Gigant elektroniczny Apple chce, by wszystkie jego nowe produkty powstawały z materiałów pochodzących z recyclingu lub odzyskiwanych ze starego sprzętu.
Świat marnuje wiele cennych substancji, gdyż zaledwie 16 proc. elektronicznych śmieci jest we właściwy sposób utylizowana i poddawana recyklingowi. Jak wynika z raportu ONZ, w ten sposób w jeden rok bogate kraje marnują ponad 300 ton złota i 1000 ton srebra wykorzystywanego do produkcji tego typu sprzętów.
Również w Polsce co trzynaste urządzenie trafiające na elektrośmietnik to komputer, komórka, faks albo właśnie telefon - o czym pisaliśmy w money.pl.
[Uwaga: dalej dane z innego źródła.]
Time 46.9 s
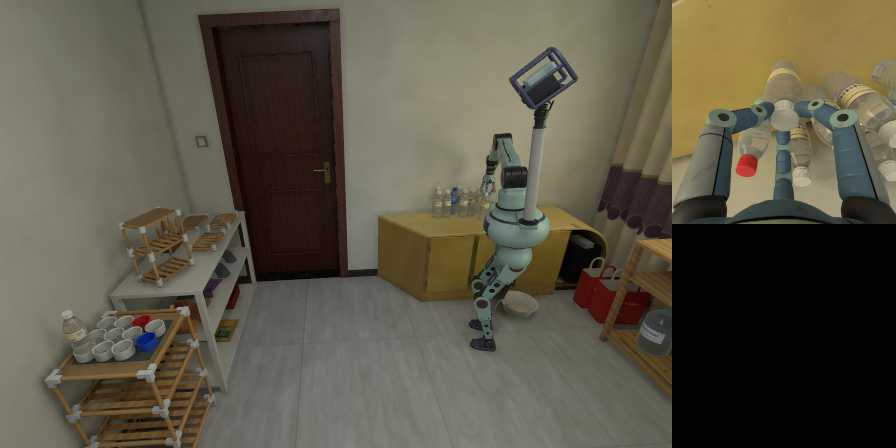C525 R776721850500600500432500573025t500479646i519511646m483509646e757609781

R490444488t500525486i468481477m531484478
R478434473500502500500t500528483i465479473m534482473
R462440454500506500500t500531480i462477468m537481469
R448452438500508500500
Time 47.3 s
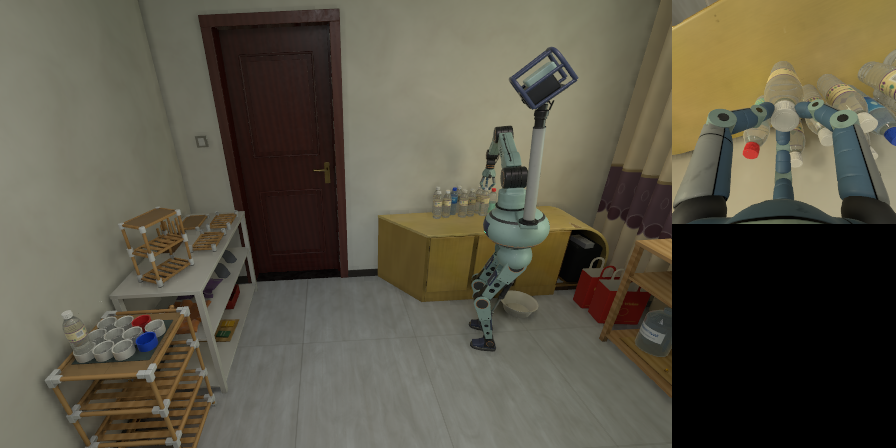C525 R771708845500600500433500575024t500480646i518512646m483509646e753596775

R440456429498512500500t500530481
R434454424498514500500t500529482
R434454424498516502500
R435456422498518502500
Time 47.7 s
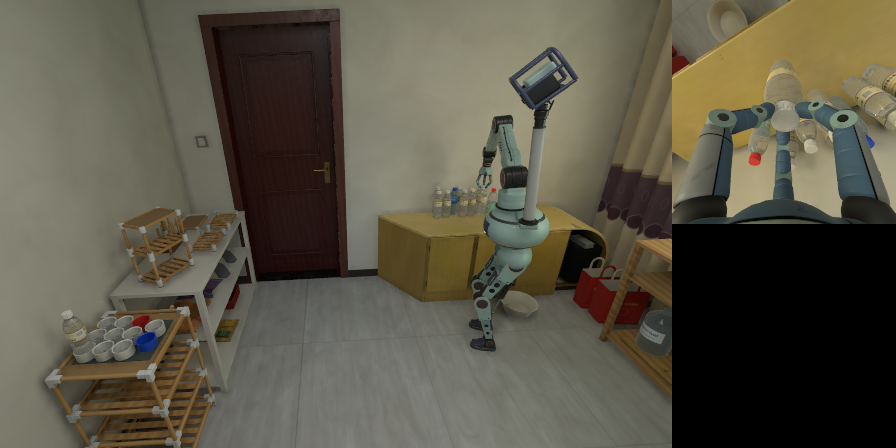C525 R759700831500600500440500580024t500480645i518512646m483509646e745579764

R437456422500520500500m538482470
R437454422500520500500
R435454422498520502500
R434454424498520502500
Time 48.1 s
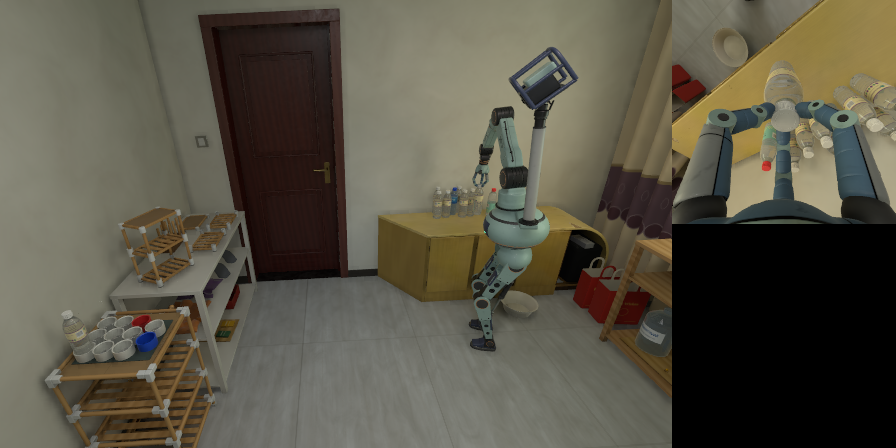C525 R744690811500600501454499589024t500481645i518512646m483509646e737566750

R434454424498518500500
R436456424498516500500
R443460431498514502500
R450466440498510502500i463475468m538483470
W ten sposób każdego roku produkujemy 38 tys. ton takich odpadów.
Apple chce to zmienić i obiecał dążyć do tego, aby wszystkie jego nowe sprzęty powstawały z materiałów pochodzących z recyclingu lub odzyskiwanych ze starych urządzeń - podaje Instytut Globalnej Odpowiedzialności.
Firma nie zobowiązała się jednak do konkretnego terminu, ani nie wskazała, w jaki sposób zamierza do tego dążyć - podaje serwis Vice News.
IGO chwali inicjatywę, ale zauważa, że ważniejsze wydaje się takie projektowanie produktów, by były trwalsze, dawały się naprawiać i dłużej służyły, a do tego Apple nie chce się zobowiązywać.